The President of the United States of America takes pleasure in presenting the Navy Cross to Lieutenant [then Ensign] Ira Cassius Kepford, United States Naval Reserve, for extraordinary heroism in operations against the enemy while serving as Pilot of a carrier-based Navy Fighter Plane in Fighting Squadron Seventeen (VF-17), embarked in the USS Hornet (CV-12), in action against enemy Japanese forces in the vicinity of the Solomon Islands, on 11 November 1943. While covering United States Task Force Fifty Point Three (TF-50.3) in Empress Augusta Bay, Kepford participated in an engagement involving approximately one hundred Japanese aircraft. Gallantly pressing home his attacks through intense anti-aircraft fire, he destroyed four enemy bombers and damaged another out of a formation of thirty.

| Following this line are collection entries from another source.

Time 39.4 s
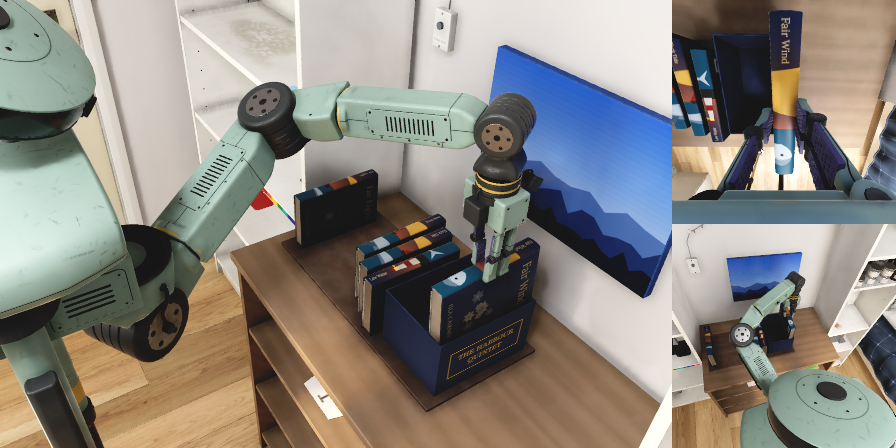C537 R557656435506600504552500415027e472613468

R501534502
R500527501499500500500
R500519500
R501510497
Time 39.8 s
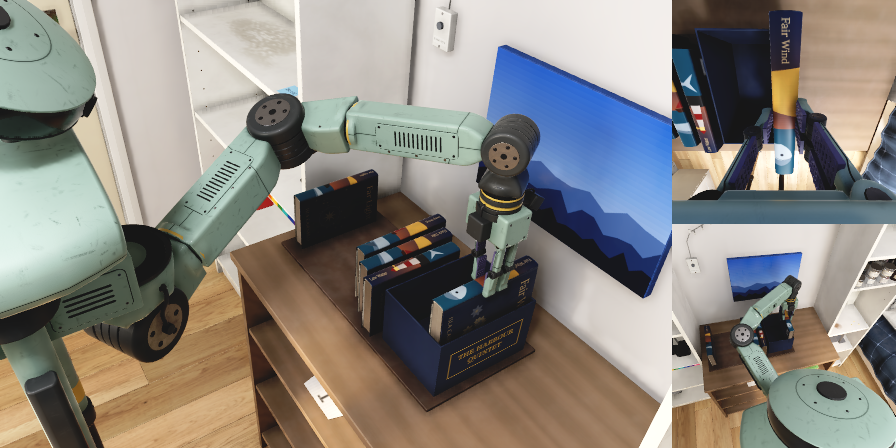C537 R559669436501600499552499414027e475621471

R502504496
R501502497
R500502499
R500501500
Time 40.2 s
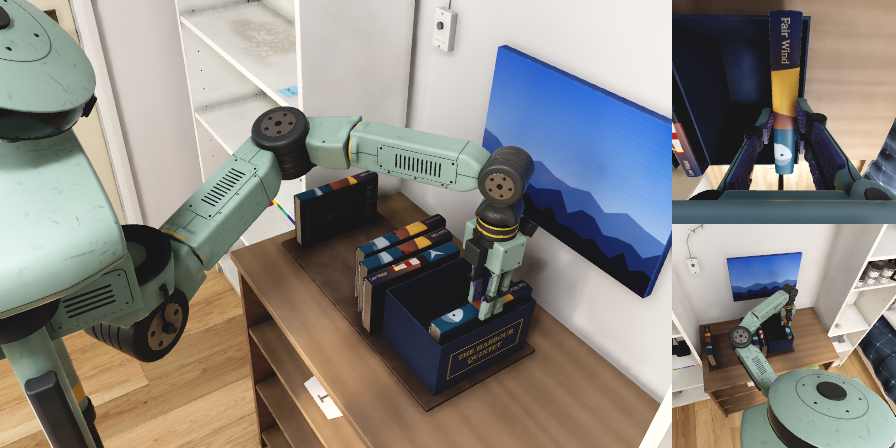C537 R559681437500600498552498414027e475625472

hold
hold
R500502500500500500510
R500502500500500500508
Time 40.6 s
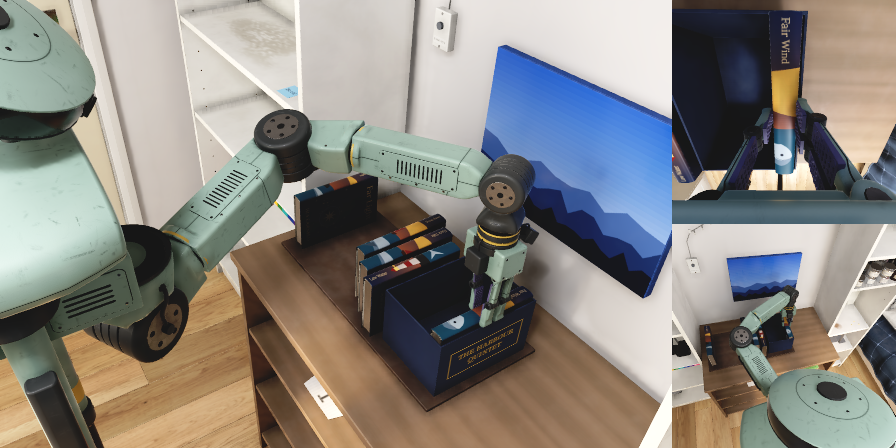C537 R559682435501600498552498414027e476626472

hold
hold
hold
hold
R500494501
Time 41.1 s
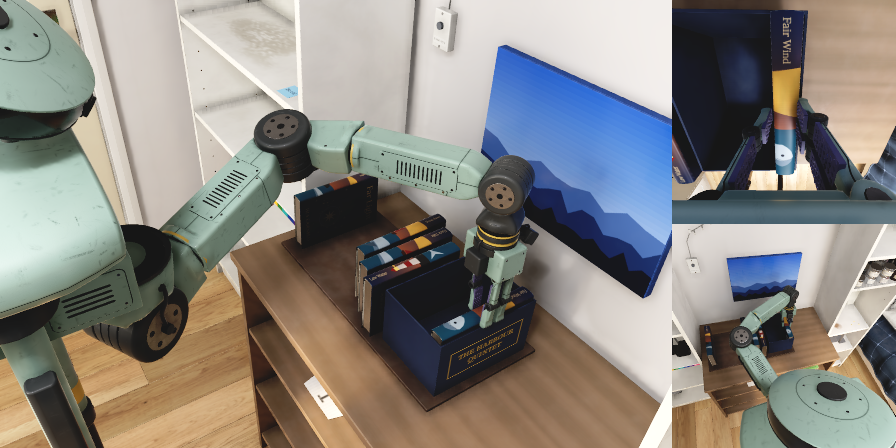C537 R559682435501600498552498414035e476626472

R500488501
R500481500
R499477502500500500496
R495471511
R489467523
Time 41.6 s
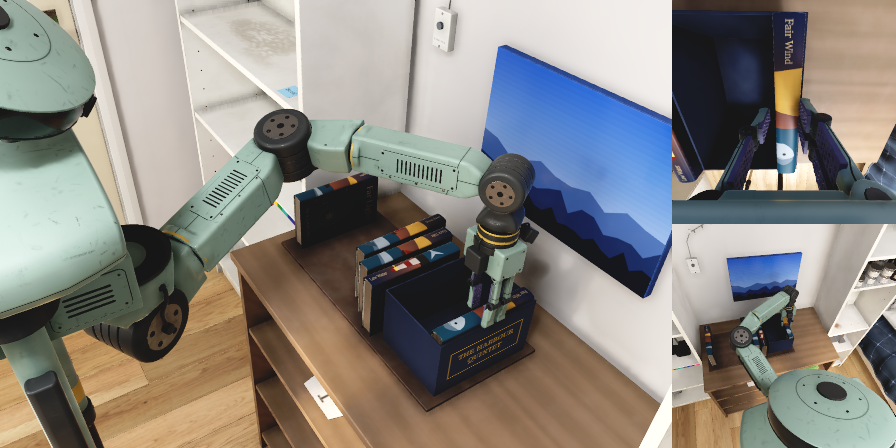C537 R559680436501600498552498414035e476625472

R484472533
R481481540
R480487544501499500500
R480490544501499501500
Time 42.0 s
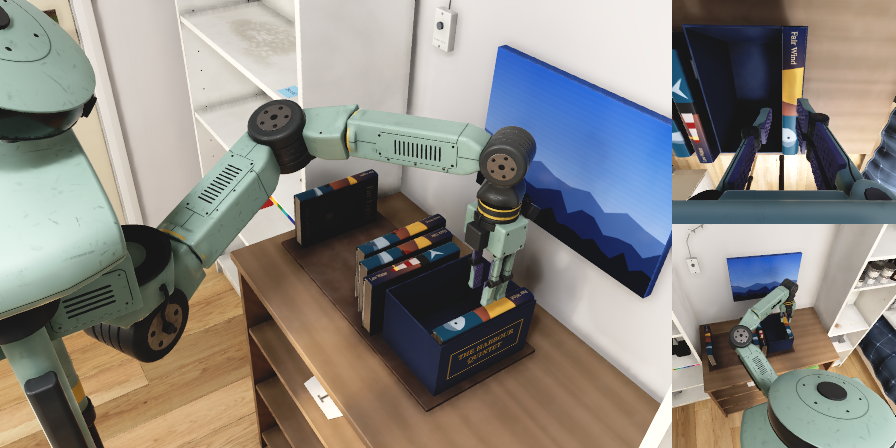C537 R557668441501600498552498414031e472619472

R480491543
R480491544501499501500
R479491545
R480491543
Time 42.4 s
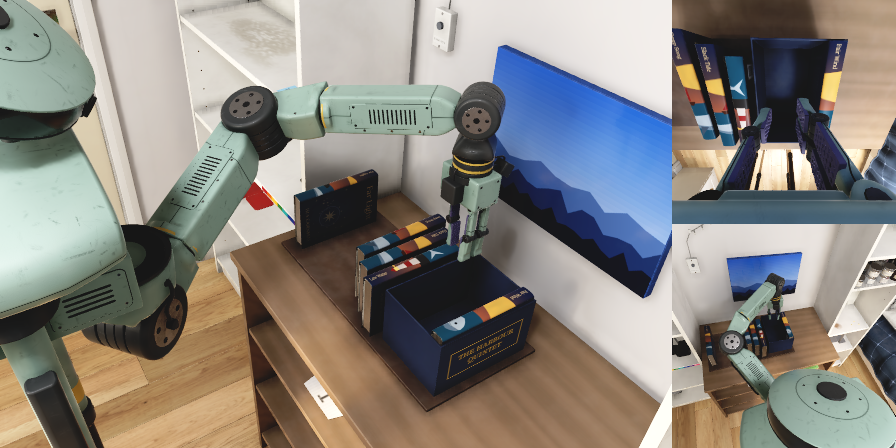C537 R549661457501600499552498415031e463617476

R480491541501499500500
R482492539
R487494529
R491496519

His courage and airmanship reflect the highest credit upon Lieutenant Kepford and the United States Naval Service.

===2nd Navy Cross citation===

Lieutenant Ira Cassius Kepford
U.S. Navy
Date Of Action: January 29, 1944

The President of the United States of America takes pleasure in presenting a Gold Star in lieu of a Second Award of the Navy Cross to Lieutenant [then Ensign] Ira Cassius Kepford, United States Naval Reserve, for extraordinary heroism in operations against the enemy while serving as Pilot of a carrier-based Navy Fighter Plane in Fighting Squadron Seventeen (VF-17), embarked in the USS Hornet (CV-12), in action against enemy Japanese forces in the Solomon Islands Area, on 29 January 1944. Intercepted by a numerically superior force of Japanese planes while flying escort for a bomber strike over Tobara airfield, Lieutenant Kepford and a companion engaged twelve enemy planes and, pressing home his repeated attacks, personally shot down four of the hostile aircraft. By his expert airmanship and courage in the face of tremendous odds, Lieutenant Kepford contributed materially to the success of the mission and upheld the highest traditions of the United States Naval Service.